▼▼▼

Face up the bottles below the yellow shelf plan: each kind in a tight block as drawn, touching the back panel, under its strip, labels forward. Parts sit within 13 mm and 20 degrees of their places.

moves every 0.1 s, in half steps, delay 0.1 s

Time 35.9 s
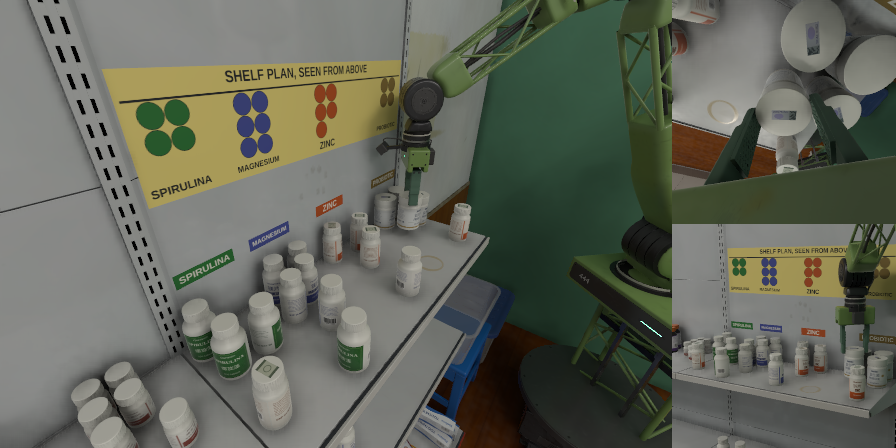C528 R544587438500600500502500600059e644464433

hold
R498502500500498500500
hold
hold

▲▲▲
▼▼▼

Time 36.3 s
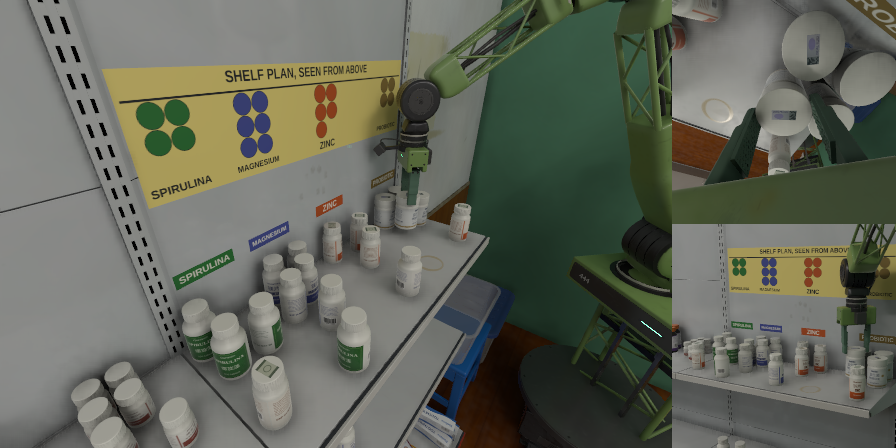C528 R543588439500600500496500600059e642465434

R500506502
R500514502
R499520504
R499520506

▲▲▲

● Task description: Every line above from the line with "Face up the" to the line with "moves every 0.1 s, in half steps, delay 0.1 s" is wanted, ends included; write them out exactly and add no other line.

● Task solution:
Face up the bottles below the yellow shelf plan: each kind in a tight block as drawn, touching the back panel, under its strip, labels forward. Parts sit within 13 mm and 20 degrees of their places.

moves every 0.1 s, in half steps, delay 0.1 s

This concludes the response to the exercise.